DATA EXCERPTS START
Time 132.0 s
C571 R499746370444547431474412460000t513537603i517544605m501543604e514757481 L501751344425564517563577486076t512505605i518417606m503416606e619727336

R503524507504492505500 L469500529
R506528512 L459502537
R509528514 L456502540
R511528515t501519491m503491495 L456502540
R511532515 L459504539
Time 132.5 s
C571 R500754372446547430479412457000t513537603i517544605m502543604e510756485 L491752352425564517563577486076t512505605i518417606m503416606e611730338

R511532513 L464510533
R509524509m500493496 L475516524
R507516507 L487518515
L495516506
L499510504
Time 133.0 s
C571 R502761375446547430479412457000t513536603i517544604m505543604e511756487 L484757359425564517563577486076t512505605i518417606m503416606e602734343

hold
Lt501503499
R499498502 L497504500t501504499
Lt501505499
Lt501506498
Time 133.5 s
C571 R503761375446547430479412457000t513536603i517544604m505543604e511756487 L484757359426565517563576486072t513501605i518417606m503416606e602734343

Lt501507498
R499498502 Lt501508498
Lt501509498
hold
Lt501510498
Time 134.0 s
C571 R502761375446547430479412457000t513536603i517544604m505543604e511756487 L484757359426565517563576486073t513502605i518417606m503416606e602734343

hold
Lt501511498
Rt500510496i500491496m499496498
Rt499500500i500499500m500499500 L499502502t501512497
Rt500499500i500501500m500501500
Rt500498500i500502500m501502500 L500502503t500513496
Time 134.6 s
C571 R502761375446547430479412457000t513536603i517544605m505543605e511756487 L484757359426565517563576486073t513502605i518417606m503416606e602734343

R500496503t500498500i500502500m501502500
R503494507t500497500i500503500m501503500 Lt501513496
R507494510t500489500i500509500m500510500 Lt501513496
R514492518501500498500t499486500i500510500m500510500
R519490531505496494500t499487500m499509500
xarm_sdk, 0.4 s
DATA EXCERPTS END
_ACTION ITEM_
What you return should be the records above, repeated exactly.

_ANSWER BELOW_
Time 132.0 s
C571 R499746370444547431474412460000t513537603i517544605m501543604e514757481 L501751344425564517563577486076t512505605i518417606m503416606e619727336

R503524507504492505500 L469500529
R506528512 L459502537
R509528514 L456502540
R511528515t501519491m503491495 L456502540
R511532515 L459504539
Time 132.5 s
C571 R500754372446547430479412457000t513537603i517544605m502543604e510756485 L491752352425564517563577486076t512505605i518417606m503416606e611730338

R511532513 L464510533
R509524509m500493496 L475516524
R507516507 L487518515
L495516506
L499510504
Time 133.0 s
C571 R502761375446547430479412457000t513536603i517544604m505543604e511756487 L484757359425564517563577486076t512505605i518417606m503416606e602734343

hold
Lt501503499
R499498502 L497504500t501504499
Lt501505499
Lt501506498
Time 133.5 s
C571 R503761375446547430479412457000t513536603i517544604m505543604e511756487 L484757359426565517563576486072t513501605i518417606m503416606e602734343

Lt501507498
R499498502 Lt501508498
Lt501509498
hold
Lt501510498
Time 134.0 s
C571 R502761375446547430479412457000t513536603i517544604m505543604e511756487 L484757359426565517563576486073t513502605i518417606m503416606e602734343

hold
Lt501511498
Rt500510496i500491496m499496498
Rt499500500i500499500m500499500 L499502502t501512497
Rt500499500i500501500m500501500
Rt500498500i500502500m501502500 L500502503t500513496
Time 134.6 s
C571 R502761375446547430479412457000t513536603i517544605m505543605e511756487 L484757359426565517563576486073t513502605i518417606m503416606e602734343

R500496503t500498500i500502500m501502500
R503494507t500497500i500503500m501503500 Lt501513496
R507494510t500489500i500509500m500510500 Lt501513496
R514492518501500498500t499486500i500510500m500510500
R519490531505496494500t499487500m499509500
xarm_sdk, 0.4 s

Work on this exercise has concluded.